OBJECTIVES: EGPA is a rare chronic disease characterised by the combination of small/medium vessel vasculitis, hypereosinophilia and asthma. Published literature on the burden of EGPA in Europe is limited. Using a large European cohort of patients with EGPA, we describe regional differences in the EGPA-related clinical and disease burden.

METHODS: This retrospective chart review study included patients ≥12 years of age with a confirmed EGPA diagnosis and ≥1 year of follow-up data after the first physician encounter between Jan 2015–Dec 2019. A panel of 204 physicians across 5 European countries (France, Germany, Italy, Spain, UK) abstracted patient charts. Patient characteristics, clinical manifestations and EGPA-related treatment patterns were described for the overall population and by country.

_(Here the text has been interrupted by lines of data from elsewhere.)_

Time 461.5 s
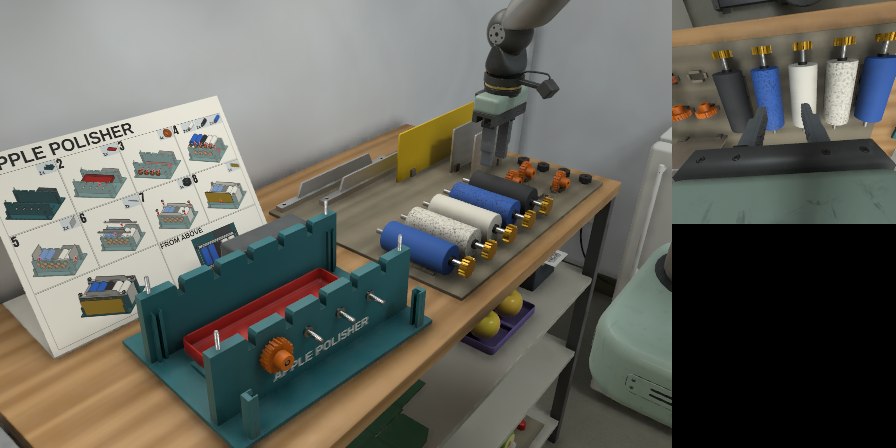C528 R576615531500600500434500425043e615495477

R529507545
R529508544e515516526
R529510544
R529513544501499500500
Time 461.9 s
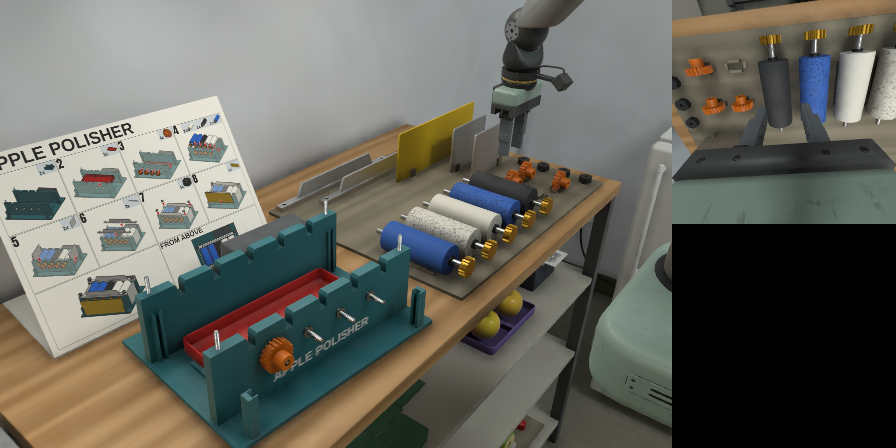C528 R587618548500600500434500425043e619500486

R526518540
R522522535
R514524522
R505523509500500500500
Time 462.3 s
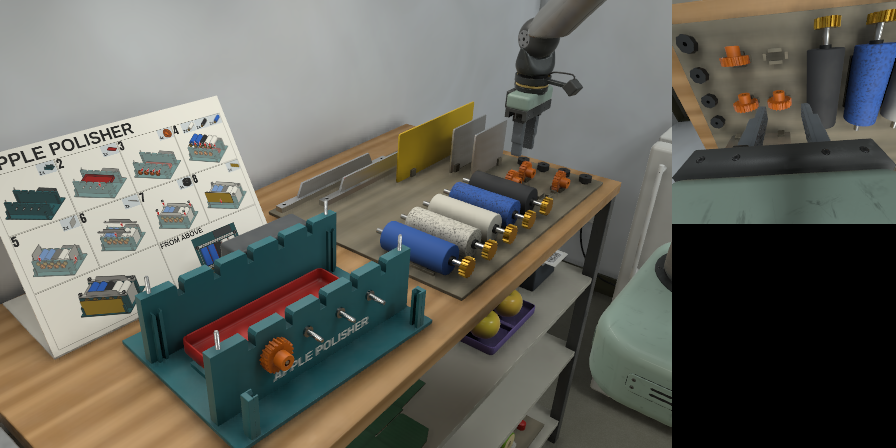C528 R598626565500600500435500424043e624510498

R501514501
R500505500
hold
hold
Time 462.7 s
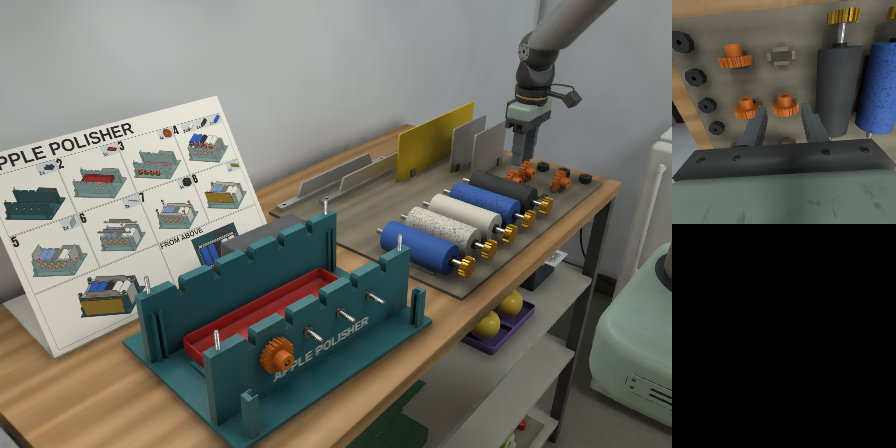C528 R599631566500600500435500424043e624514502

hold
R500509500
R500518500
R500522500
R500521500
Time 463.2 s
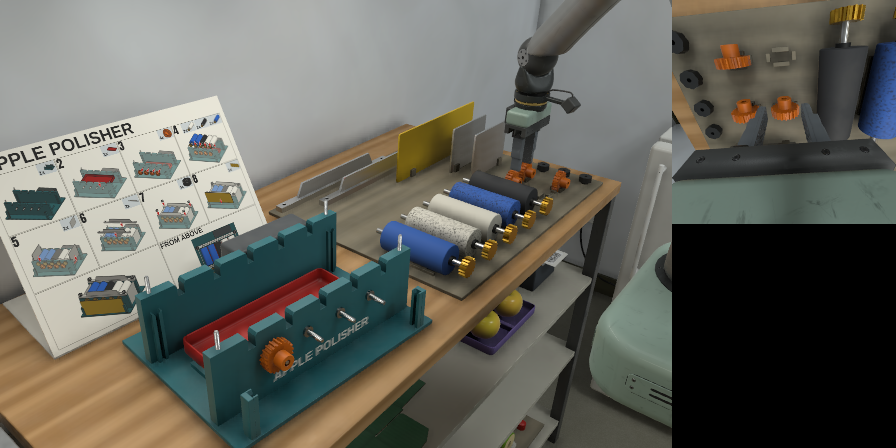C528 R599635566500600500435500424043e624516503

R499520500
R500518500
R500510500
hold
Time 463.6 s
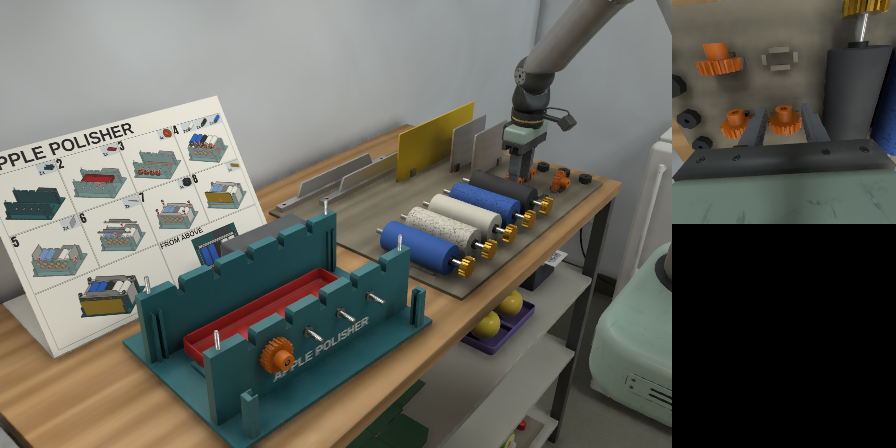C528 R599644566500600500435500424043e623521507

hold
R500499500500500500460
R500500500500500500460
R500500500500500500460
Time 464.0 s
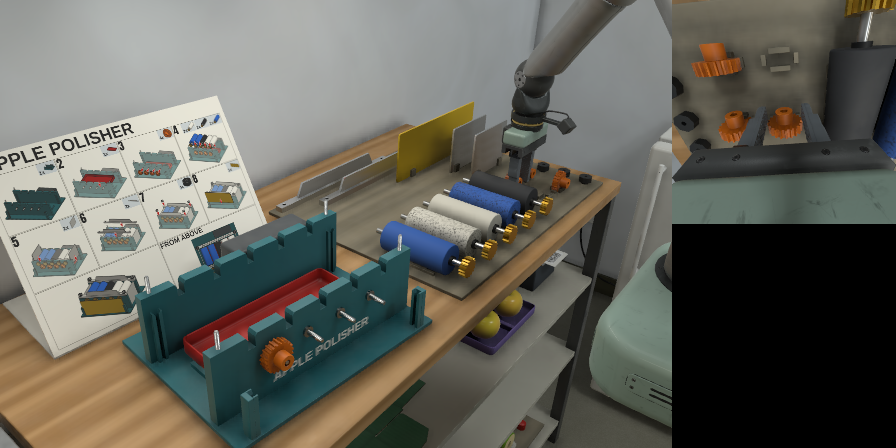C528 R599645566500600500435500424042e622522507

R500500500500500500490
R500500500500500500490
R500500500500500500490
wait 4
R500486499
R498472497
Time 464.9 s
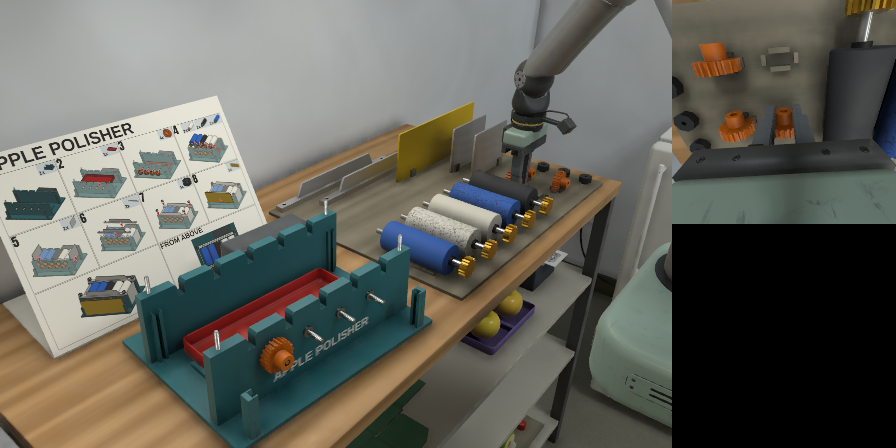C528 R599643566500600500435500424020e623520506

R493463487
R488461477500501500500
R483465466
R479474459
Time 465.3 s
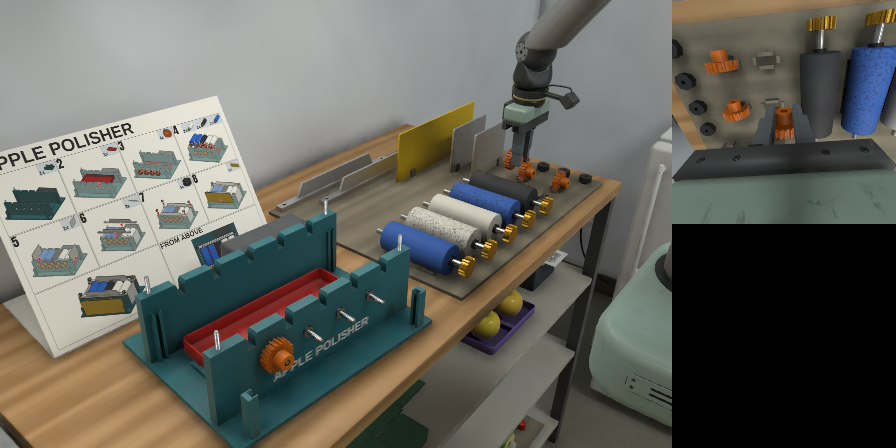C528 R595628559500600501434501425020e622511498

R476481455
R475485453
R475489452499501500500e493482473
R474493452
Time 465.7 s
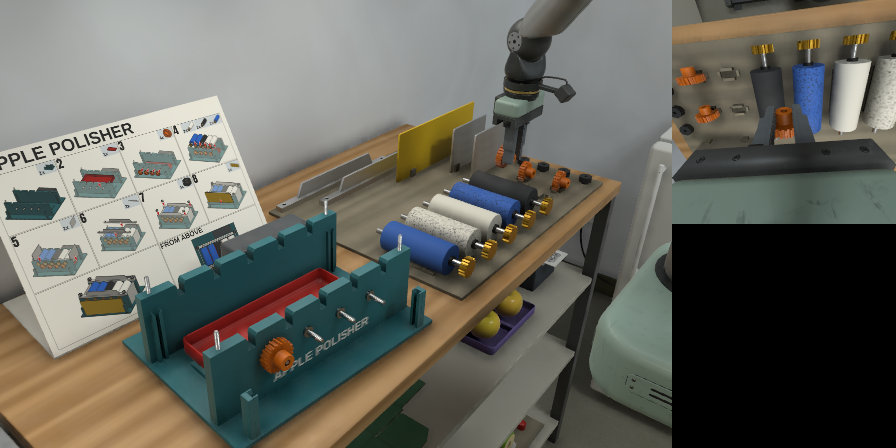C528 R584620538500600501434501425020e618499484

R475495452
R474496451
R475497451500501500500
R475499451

RESULTS: In total, 407 patients were included; 80–85 patients per country. The median (IQR) age at diagnosis was 44.5 (32.8–53.7) years, with a mean (SD) disease duration of 3.6 (3.2) years from diagnosis. Overall, 58% of patients had ≥3 distinct clinical manifestations. The most commonly affected organ systems varied by country: lungs in France (68%) and Spain (67%); ear, nose and throat in the UK (56%) and Italy (54%); and constitutional in the UK (56%) and Germany (48%). The proportion of patients who experienced remission (physician defined) was highest in Germany (71%) and lowest in France (51%). Across all countries, 75% of patients received ≥3 EGPA therapies. The proportion of patients receiving oral corticosteroids was high in all countries (98% [France] to 100% [Germany and the UK]); conversely, immunosuppressant and biologic use varied between countries (immunosuppressants/other therapies: 46% [France] to 77% [UK]; biologics: 21% [Germany] to 69% [Italy]).

CONCLUSIONS: Regional variations in clinical manifestations, remission and treatment patterns suggests differences in treatment approach for patients with EGPA across Europe. Strategies to optimise EGPA management are needed.